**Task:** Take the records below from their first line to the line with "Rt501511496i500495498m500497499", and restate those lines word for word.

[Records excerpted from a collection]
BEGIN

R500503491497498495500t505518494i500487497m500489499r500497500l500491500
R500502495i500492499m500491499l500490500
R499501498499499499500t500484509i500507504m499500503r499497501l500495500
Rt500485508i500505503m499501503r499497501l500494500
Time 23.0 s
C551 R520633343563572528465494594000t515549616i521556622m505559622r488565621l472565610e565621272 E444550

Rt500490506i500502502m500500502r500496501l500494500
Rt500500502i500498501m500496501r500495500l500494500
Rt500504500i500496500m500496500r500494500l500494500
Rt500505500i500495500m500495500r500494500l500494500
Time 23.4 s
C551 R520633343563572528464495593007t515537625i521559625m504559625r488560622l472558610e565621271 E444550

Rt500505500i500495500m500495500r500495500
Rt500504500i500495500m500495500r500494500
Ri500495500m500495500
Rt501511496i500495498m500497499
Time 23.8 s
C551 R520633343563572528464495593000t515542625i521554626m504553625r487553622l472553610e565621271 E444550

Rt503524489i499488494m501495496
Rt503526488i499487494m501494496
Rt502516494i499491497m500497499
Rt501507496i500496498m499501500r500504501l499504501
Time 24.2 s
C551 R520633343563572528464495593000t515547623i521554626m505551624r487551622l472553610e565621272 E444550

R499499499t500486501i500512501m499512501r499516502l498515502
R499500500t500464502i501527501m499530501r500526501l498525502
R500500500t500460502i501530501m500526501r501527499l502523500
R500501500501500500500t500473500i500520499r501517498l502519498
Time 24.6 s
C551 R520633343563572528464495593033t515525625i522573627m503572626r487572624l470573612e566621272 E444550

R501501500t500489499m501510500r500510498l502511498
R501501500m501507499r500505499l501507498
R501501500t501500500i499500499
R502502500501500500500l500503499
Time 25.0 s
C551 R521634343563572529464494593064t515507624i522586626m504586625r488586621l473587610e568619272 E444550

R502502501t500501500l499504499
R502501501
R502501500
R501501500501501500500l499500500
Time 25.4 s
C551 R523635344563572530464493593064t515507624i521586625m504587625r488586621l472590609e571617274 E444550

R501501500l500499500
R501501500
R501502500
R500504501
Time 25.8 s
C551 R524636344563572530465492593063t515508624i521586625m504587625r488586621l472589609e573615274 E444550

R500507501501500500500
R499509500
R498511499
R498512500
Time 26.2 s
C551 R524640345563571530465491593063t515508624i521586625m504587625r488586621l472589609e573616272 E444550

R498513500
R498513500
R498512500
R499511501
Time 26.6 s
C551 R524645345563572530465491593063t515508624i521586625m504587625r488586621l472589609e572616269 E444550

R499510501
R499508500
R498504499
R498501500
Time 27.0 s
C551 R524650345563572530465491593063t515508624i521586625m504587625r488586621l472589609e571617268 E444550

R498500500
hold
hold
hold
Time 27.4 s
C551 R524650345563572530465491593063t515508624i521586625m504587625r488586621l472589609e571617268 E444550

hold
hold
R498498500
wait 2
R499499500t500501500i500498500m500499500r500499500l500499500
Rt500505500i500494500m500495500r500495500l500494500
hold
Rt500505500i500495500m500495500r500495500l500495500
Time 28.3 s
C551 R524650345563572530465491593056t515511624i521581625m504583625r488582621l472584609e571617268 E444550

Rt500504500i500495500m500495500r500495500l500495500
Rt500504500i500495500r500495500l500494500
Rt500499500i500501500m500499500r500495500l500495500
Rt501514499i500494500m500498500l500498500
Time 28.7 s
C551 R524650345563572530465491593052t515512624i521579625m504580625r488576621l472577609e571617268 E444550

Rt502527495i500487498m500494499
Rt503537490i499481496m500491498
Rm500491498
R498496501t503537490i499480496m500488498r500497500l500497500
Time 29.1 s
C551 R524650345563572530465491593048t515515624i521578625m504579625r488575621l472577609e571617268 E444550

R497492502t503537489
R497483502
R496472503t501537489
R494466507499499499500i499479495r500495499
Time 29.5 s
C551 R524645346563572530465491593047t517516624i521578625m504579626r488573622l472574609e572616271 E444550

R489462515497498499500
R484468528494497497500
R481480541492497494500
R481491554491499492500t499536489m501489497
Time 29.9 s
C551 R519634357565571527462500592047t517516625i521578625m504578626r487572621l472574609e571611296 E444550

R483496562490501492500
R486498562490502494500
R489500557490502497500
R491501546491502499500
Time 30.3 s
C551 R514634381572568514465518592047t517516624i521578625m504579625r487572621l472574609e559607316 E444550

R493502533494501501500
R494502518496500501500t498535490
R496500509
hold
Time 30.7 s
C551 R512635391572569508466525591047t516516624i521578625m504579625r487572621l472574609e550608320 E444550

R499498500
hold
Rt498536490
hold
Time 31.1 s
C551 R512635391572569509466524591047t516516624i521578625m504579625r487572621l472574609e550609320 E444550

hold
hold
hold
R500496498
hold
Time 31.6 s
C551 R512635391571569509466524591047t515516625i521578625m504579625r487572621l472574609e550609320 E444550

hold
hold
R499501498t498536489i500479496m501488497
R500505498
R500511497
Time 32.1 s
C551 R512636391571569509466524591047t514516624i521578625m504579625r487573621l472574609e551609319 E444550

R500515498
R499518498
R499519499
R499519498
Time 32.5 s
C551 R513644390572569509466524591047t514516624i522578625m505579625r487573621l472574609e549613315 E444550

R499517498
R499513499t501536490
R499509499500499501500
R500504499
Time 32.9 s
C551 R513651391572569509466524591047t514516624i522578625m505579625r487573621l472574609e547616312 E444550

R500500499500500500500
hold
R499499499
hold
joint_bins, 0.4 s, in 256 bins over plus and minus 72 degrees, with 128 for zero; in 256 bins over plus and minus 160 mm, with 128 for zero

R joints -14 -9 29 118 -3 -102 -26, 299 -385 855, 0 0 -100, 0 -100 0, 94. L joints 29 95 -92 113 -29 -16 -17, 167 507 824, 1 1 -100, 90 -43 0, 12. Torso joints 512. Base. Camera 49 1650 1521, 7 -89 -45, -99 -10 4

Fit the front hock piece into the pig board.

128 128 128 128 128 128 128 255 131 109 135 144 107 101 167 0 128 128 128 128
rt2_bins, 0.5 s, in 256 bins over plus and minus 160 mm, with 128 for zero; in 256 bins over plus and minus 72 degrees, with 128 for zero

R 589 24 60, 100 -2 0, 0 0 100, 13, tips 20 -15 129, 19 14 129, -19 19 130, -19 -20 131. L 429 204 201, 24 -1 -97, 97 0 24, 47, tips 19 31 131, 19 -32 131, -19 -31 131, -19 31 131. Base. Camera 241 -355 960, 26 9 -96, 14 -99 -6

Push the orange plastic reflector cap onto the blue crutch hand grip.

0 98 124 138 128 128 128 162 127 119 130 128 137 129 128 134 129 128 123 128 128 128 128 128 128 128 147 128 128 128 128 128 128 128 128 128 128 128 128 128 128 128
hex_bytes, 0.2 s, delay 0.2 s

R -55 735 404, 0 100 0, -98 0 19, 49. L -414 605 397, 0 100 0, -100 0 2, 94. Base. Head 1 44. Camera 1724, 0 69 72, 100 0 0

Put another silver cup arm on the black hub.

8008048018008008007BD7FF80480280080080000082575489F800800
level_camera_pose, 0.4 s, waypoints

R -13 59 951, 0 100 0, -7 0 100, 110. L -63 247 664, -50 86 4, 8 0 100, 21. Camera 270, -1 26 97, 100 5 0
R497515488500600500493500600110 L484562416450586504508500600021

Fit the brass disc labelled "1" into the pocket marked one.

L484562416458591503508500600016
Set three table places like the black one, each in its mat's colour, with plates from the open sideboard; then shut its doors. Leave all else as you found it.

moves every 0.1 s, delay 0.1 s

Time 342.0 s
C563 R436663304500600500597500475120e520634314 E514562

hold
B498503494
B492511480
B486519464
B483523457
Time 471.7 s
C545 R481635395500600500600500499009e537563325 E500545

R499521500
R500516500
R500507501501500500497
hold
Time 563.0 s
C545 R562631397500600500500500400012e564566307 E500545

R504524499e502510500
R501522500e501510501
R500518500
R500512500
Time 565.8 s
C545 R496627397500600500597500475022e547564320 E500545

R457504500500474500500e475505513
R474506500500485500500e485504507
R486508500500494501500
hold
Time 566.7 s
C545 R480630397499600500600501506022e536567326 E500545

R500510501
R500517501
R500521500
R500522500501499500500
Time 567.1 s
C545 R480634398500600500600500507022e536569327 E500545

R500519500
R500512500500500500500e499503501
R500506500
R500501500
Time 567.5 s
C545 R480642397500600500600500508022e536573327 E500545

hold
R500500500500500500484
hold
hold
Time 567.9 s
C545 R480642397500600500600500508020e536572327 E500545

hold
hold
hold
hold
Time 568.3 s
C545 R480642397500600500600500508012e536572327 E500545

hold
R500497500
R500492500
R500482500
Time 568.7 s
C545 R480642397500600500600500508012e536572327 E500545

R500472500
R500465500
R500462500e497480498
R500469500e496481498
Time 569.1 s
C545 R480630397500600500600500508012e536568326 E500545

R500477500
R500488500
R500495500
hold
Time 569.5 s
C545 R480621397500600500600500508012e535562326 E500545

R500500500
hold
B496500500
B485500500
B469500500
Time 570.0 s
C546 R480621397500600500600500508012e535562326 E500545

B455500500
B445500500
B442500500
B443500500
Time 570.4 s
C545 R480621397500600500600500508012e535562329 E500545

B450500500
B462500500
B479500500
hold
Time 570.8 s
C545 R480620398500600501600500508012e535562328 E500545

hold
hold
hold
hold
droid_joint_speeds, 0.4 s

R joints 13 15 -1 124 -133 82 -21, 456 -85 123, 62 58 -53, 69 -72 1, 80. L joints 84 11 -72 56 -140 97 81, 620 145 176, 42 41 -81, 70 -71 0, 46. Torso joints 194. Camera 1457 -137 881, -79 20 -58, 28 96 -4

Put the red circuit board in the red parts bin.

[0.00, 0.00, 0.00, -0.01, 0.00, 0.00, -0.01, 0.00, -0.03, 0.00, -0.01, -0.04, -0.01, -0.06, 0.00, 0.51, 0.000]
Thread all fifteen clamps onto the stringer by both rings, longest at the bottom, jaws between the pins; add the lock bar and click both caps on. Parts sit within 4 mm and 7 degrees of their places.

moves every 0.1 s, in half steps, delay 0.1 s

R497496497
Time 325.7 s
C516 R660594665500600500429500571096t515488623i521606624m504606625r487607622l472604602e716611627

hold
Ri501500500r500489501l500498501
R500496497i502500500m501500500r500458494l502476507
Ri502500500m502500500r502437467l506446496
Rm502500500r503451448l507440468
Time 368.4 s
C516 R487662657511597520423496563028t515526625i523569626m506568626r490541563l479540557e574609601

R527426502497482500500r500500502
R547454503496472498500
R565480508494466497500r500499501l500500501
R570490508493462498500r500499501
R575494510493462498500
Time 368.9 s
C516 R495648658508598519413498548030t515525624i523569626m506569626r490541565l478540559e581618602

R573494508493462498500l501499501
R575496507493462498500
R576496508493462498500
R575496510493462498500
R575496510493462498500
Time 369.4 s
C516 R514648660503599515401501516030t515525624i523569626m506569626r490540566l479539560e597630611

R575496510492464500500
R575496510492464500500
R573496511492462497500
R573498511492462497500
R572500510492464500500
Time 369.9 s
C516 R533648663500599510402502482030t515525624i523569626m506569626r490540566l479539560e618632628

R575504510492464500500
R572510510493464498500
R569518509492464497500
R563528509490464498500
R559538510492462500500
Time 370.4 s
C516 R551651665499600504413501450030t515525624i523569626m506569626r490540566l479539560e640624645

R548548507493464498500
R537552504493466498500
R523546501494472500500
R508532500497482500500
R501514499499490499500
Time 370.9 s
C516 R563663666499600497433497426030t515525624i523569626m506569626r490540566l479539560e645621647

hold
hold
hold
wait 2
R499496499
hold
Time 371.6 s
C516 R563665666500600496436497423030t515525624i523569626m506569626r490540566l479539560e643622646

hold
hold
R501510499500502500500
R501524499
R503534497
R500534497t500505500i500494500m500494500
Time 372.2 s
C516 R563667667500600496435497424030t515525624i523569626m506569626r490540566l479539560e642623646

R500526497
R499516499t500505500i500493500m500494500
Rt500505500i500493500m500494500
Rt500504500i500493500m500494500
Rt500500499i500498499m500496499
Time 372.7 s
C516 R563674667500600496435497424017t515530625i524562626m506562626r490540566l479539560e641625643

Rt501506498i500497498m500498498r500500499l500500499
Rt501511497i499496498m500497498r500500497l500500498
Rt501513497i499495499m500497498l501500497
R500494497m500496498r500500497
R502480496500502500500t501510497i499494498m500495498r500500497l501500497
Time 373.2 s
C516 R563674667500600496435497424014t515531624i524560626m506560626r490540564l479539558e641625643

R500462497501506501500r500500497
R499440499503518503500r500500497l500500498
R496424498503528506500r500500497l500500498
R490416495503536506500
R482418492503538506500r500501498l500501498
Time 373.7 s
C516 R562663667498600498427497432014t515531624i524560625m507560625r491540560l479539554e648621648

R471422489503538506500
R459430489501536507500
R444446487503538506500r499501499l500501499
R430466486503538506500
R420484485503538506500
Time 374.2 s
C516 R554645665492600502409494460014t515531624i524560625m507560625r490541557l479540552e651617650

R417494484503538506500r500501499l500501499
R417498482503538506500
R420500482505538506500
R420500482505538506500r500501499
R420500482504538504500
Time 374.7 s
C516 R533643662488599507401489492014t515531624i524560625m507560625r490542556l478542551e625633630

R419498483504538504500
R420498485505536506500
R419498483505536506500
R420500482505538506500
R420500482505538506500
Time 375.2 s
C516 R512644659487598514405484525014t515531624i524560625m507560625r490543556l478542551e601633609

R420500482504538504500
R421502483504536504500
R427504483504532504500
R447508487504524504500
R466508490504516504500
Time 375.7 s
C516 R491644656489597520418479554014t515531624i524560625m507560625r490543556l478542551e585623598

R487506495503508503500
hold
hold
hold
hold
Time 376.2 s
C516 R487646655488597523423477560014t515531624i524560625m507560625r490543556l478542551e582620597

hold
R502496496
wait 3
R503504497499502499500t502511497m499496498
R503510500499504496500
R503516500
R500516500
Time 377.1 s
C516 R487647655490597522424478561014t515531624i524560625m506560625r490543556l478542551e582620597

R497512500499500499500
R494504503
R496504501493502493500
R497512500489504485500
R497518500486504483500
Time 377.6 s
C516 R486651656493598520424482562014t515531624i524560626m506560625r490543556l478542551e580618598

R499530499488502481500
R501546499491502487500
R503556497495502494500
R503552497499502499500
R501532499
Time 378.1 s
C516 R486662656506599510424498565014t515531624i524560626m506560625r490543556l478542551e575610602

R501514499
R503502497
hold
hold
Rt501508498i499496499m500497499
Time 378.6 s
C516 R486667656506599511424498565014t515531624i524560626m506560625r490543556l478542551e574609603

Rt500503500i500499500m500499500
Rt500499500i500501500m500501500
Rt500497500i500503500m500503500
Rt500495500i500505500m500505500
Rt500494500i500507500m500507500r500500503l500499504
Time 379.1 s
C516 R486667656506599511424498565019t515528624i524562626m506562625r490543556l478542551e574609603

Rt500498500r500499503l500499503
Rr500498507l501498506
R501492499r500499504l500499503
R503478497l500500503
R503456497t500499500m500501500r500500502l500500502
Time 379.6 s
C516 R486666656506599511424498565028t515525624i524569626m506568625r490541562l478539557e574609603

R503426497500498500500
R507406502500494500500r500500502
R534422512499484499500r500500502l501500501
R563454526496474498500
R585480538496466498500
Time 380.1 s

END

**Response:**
R500503491497498495500t505518494i500487497m500489499r500497500l500491500
R500502495i500492499m500491499l500490500
R499501498499499499500t500484509i500507504m499500503r499497501l500495500
Rt500485508i500505503m499501503r499497501l500494500
Time 23.0 s
C551 R520633343563572528465494594000t515549616i521556622m505559622r488565621l472565610e565621272 E444550

Rt500490506i500502502m500500502r500496501l500494500
Rt500500502i500498501m500496501r500495500l500494500
Rt500504500i500496500m500496500r500494500l500494500
Rt500505500i500495500m500495500r500494500l500494500
Time 23.4 s
C551 R520633343563572528464495593007t515537625i521559625m504559625r488560622l472558610e565621271 E444550

Rt500505500i500495500m500495500r500495500
Rt500504500i500495500m500495500r500494500
Ri500495500m500495500
Rt501511496i500495498m500497499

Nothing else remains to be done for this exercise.